Most Phaser game tutorials open the same way: install Node, clone the starter, read the docs, copy the boilerplate, run a build script, see a black screen, fix the build script, see a sprite. The fastest path in 2026 skips every step before "playable build". You open WizardGenie in a browser tab, describe the game in one paragraph, and the agent writes a working Phaser 4 project, render loop, scenes, input, physics, asset loaders, in a single round-trip. The build runs in the same tab. You spend your time on the game, not the toolchain.

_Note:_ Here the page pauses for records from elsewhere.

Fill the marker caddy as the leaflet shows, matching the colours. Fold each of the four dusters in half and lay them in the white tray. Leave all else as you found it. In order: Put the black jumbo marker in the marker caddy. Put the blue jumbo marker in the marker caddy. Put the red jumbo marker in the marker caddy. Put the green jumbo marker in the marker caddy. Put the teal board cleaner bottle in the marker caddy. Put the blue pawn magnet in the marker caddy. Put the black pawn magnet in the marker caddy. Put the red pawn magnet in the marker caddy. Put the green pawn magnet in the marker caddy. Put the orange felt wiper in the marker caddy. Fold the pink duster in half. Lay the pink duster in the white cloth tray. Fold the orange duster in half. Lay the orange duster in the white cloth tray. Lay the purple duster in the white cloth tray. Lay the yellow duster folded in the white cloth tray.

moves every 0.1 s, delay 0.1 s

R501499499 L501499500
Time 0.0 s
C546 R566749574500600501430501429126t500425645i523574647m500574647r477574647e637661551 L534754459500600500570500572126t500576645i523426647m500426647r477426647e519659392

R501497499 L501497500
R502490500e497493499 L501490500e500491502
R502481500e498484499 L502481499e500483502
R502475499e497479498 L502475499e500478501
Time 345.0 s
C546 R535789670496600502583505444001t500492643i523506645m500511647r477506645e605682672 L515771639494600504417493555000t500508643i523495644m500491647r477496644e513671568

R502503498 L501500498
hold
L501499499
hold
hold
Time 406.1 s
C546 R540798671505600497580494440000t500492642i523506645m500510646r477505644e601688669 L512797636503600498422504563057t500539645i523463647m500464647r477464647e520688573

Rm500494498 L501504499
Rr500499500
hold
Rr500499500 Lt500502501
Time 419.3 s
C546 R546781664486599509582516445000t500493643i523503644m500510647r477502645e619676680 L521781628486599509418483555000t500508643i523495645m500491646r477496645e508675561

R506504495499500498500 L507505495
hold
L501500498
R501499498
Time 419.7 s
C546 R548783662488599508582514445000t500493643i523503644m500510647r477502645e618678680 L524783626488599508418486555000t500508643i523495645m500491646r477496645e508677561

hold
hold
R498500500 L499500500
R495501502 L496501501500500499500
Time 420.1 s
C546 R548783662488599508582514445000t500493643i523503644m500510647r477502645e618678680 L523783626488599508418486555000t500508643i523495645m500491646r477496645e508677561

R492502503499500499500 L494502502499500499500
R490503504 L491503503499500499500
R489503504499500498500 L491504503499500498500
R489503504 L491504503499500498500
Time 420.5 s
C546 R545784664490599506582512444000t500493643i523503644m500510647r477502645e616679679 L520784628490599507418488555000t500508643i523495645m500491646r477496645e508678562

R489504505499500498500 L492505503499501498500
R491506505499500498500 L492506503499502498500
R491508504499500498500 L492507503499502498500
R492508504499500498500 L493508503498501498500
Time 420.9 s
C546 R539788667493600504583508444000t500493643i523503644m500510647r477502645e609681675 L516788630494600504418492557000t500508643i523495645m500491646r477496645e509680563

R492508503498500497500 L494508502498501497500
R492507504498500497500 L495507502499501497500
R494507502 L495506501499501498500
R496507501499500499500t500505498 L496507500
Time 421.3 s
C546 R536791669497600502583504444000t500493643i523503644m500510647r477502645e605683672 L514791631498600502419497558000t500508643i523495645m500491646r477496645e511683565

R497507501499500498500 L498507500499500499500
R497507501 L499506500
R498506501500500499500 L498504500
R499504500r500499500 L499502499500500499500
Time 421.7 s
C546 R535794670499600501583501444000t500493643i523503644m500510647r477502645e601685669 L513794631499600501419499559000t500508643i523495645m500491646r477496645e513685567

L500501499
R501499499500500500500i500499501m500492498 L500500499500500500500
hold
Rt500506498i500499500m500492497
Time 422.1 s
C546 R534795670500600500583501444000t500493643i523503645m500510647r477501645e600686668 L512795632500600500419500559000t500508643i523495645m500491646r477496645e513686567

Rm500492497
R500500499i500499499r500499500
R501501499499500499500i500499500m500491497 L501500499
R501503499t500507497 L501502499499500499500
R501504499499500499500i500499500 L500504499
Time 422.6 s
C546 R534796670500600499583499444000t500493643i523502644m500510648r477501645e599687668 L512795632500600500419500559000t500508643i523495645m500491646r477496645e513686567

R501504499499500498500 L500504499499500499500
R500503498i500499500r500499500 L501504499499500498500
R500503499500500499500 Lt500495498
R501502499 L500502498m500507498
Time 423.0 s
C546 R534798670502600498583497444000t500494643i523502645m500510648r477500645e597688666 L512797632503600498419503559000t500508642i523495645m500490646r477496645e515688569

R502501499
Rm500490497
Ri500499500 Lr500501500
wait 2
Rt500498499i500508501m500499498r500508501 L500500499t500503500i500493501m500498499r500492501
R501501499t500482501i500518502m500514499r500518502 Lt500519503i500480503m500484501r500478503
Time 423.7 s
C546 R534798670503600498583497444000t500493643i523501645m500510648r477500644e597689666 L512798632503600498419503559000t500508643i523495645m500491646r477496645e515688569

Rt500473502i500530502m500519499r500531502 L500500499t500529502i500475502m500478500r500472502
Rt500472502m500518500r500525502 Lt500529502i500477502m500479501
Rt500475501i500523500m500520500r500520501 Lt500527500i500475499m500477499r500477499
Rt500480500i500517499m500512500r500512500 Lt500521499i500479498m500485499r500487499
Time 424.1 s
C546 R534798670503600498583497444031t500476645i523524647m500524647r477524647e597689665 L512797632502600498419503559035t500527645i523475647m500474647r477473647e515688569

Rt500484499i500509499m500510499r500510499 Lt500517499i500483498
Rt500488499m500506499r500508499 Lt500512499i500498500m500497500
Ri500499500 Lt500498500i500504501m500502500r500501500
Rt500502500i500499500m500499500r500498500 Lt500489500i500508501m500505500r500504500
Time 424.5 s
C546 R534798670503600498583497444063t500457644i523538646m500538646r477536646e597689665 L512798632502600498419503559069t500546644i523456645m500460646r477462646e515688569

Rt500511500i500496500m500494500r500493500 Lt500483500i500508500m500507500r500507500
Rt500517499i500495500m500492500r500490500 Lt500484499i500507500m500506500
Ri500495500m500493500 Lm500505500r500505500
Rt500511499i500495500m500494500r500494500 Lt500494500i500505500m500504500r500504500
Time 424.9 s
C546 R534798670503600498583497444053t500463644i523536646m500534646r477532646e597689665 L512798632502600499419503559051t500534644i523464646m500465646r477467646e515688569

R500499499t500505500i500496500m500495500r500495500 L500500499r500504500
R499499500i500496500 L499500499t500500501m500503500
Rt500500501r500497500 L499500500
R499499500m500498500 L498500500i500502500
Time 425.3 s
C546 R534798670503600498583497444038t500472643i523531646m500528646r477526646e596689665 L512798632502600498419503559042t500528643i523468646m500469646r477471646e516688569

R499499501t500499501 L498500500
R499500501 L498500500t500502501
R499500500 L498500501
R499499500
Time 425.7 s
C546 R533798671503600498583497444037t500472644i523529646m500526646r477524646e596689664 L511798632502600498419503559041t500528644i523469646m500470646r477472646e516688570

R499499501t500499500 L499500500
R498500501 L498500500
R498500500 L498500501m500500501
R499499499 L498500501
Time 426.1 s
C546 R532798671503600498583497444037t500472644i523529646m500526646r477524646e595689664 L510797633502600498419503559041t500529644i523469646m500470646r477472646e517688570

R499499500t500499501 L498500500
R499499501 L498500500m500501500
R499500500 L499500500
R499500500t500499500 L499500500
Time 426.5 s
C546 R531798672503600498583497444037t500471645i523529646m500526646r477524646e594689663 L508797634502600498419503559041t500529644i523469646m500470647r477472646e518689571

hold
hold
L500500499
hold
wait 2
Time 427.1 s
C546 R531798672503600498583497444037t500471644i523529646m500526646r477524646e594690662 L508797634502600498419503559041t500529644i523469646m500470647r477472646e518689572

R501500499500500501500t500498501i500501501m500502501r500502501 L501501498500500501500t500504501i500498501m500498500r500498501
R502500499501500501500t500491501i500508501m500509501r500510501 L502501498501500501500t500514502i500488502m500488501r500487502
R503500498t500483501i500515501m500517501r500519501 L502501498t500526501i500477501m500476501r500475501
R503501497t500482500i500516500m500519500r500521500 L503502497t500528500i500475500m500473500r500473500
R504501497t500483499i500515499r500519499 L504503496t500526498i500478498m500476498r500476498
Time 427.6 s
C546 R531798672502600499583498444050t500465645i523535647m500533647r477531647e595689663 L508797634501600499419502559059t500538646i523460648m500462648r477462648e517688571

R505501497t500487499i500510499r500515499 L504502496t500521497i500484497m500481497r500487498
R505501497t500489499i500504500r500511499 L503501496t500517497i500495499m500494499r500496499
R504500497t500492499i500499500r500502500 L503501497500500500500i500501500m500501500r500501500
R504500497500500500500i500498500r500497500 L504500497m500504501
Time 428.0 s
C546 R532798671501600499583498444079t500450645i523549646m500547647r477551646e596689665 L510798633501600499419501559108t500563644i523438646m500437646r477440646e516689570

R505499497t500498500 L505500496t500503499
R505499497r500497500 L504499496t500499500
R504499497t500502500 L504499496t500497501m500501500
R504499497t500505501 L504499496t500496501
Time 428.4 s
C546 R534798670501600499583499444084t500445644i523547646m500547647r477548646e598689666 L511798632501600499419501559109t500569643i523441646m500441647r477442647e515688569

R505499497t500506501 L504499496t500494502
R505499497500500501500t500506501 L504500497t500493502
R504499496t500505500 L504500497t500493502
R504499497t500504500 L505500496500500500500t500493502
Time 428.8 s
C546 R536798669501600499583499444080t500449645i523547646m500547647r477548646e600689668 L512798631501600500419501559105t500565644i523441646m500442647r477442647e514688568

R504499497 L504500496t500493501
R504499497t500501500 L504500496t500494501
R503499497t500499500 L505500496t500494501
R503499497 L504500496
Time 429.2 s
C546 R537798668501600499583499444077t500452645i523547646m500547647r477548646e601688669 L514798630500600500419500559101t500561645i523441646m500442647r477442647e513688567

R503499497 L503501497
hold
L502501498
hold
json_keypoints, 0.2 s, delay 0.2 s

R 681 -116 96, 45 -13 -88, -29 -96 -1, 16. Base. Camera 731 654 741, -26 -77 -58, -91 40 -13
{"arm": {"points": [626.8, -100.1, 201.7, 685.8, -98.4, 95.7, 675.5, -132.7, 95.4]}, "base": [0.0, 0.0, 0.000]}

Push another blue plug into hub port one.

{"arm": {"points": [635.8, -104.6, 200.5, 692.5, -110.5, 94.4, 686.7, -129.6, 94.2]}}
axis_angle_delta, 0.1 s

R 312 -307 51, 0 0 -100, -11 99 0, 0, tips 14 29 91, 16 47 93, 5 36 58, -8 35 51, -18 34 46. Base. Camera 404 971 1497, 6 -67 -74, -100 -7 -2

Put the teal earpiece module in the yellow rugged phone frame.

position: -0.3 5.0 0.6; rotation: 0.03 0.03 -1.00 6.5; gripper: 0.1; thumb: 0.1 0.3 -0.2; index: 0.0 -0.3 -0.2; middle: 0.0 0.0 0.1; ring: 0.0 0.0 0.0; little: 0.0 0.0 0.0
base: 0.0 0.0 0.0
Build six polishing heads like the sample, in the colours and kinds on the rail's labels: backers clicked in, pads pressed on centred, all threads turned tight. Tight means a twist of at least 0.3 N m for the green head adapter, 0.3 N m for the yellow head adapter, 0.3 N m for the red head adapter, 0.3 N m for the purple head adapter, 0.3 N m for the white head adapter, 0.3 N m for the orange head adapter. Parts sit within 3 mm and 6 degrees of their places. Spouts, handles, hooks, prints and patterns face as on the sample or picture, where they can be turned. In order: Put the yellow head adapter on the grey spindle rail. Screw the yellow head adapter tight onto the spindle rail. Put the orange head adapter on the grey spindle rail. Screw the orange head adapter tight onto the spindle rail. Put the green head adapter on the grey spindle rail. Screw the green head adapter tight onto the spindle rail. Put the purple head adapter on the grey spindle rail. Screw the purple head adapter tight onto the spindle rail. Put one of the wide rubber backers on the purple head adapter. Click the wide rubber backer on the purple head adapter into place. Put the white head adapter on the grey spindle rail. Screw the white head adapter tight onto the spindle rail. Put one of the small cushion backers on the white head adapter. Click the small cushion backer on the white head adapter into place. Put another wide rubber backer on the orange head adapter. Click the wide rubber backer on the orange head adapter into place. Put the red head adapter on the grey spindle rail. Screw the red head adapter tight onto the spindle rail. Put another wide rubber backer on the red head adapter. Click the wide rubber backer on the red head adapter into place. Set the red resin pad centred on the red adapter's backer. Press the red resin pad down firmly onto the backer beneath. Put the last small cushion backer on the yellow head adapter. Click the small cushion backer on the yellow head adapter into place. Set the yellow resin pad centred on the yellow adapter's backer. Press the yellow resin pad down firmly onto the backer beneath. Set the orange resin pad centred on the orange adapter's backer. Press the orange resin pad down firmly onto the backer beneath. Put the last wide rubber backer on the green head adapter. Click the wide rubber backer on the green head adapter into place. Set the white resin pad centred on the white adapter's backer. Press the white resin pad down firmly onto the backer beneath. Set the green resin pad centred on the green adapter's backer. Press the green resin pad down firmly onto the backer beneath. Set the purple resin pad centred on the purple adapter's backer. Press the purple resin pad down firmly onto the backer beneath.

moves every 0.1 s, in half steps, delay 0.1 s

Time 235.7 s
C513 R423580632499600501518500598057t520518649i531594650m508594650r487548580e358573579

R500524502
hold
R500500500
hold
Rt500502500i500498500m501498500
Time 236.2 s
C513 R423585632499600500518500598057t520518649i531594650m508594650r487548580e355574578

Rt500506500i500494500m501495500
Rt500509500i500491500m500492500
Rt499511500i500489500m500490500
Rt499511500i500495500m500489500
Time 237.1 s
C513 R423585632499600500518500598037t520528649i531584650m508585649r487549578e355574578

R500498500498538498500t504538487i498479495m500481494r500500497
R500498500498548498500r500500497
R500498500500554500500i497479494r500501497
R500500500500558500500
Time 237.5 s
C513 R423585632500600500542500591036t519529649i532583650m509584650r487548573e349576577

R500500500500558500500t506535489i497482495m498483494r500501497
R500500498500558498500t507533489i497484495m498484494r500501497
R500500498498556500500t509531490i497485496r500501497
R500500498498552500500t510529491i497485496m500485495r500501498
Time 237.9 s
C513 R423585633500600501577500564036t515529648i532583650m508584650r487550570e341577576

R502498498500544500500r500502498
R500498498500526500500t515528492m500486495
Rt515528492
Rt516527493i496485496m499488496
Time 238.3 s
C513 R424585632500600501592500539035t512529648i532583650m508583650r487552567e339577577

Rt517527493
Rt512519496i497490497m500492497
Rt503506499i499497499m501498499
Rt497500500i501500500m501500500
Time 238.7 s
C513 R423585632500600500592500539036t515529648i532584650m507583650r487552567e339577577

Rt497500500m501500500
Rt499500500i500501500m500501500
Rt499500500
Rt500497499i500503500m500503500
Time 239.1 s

The full Phaser game tutorial workflow in five steps
Every step in this Phaser game tutorial happens inside one browser tab. No editor download, no project template, no per-platform quirks to learn. The five steps in order:
- Open WizardGenie and pick the model the agent will run on. Frontier reasoners like Claude Opus 4.7 and GPT-5.5 produce the cleanest one-shot Phaser 4 scaffolds.
- Describe the game in one paragraph. Genre, player verbs, world layout, win condition, scope, art style. The agent writes a full Phaser 4 project: scenes, input, physics, asset loaders, sample level.
- Run the build in the side preview pane. The first run is rough. Placeholder sprites, the occasional collider glitch. The point is to confirm the game loop exists.
- Iterate by chat. "Increase gravity, the jump feels floaty." "Slimes are walking through walls, add collider." "Add a second level with vertical scrolling." Each round-trip is a couple of seconds on a cheap executor model.
- Swap in real assets without leaving the tab. Quick Sprites for the player and enemy sprite sheets, Tileset Forge for level tiles, SFX Gen for jumps and pickups, Music Gen for the level loop.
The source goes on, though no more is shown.